PRINGLE – The West Side Career & Technology Center will open for the school year with no sports, no recruitment program and no in-school suspension monitor, but it will at least open, if the latest version of the school’s final budget is approved.
The school’s joint operating committee voted 13-2 Tuesday to pass the $6.08 million spending plan that saves the school $191,598 by suspending the school’s sports programs, eliminating the 2-year-old recruiting program and redistributing the duties of the in-school suspension monitor to other staff. The sports and recruiting programs had been sticking points in previous attempts to pass a budget when the school’s entire operating board was convened last week for the first time in decades.
The budget will now be sent by ballot to the full operating board. The committee voted to send it by certified mail and require a reply by July 26.
The joint operating committee is composed of three members from each of the Dallas, Lake-Lehman, Wyoming Valley West, Northwest Area and Wyoming Area school boards. The joint operating board is made up of all nine directors from each of those districts, all of which send students to the tech school.

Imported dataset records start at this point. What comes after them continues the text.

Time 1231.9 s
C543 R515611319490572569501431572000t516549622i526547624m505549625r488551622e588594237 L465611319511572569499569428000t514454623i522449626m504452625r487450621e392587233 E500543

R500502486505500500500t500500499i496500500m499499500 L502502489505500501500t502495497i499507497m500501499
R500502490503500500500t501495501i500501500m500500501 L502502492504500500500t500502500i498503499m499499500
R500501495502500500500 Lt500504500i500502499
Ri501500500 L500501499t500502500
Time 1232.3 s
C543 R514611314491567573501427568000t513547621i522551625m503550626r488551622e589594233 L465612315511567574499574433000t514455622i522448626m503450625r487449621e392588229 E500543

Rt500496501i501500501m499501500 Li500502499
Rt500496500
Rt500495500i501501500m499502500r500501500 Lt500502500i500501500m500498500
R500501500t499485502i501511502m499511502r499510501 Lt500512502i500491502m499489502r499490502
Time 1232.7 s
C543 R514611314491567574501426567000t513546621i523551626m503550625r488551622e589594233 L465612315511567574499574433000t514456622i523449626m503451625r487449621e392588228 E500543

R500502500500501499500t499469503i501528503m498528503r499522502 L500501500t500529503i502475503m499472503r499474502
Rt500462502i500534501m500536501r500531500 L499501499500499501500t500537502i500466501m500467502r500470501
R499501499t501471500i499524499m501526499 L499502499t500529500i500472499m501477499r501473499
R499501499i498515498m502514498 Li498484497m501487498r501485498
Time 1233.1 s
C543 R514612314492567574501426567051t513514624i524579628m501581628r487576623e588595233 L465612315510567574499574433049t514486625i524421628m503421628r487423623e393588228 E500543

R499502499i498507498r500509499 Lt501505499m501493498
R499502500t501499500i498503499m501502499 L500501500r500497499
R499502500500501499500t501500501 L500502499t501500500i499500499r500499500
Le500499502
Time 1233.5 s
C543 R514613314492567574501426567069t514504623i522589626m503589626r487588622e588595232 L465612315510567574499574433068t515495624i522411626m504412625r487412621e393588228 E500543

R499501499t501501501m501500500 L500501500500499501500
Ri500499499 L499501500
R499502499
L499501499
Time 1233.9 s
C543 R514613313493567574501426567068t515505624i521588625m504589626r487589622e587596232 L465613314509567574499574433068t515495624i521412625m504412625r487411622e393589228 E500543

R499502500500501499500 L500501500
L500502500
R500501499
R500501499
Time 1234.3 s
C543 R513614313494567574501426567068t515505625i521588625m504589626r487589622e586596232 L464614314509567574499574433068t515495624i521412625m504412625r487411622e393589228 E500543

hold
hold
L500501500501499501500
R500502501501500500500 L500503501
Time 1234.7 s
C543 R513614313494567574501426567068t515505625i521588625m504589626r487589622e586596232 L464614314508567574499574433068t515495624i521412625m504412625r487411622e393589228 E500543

Joint operating committee members said the new budget represented an effort at compromise that was necessary because without it, the school can’t legally spend money and would be forced to close.
“I love sports also, but we’re in a situation here. We have to pass this budget,” said committee President Butch Rossi, adding that he thinks eliminating the recruiting program is a mistake. “But getting this budget passed so the kids are ready for the school year is the most important thing.”
Calling it a suspension of the sports program instead of an elimination of the five tech school sports means that the board will re-evaluate sports in February 2012 and consider adding them back if the funding situation permits, even as soon as the spring, Rossi said.
With sports at the school suspended, tech school students are eligible to go out for the teams in their sending districts, though committee members noted that not all would make the teams. Wyoming Valley West representative Gordon Dussinger urged his colleagues to ask their coaches and athletic directors to make every effort to include the tech athletes, while Dallas representative Karen Kile asked that the tech school’s athletic director work up a plan for intramural games for students who either don’t want to play for their home district or don’t make the team.
The change also has implications for the home districts, where the change in the population of student athletes could change the school’s Pennsylvania Interscholastic Athletic Association division. While the matter wasn’t discussed at the meeting, officials from at least one district said they anticipate their sports program will be affected.
Wyoming Area Superintendent Ray Bernardi and directors John Bolin, Dave Alberigi and John Marianacci said after the meeting that they expect their school will move from the AA to the AAA division after the PIAA checks the student population in the near future. They said there are pros and cons to that realignment.